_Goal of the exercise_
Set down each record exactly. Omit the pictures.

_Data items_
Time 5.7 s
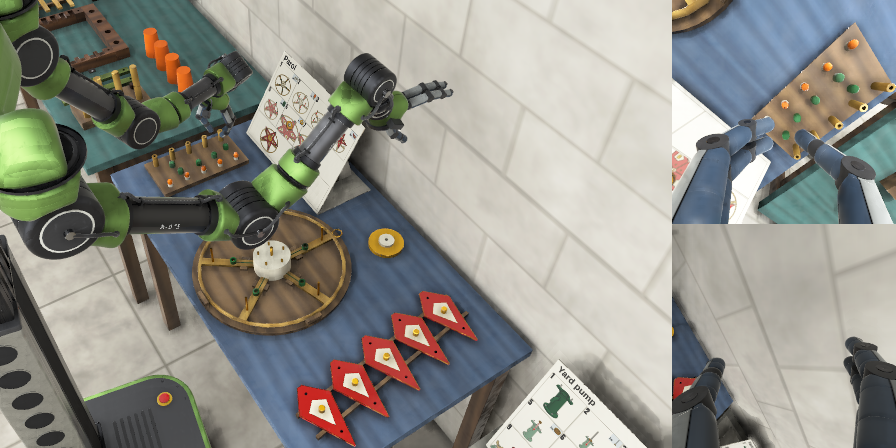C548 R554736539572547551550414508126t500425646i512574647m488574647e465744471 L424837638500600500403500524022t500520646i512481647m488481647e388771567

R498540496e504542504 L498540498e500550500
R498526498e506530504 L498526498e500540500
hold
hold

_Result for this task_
Time 5.7 s
C548 R554736539572547551550414508126t500425646i512574647m488574647e465744471 L424837638500600500403500524022t500520646i512481647m488481647e388771567

R498540496e504542504 L498540498e500550500
R498526498e506530504 L498526498e500540500
hold
hold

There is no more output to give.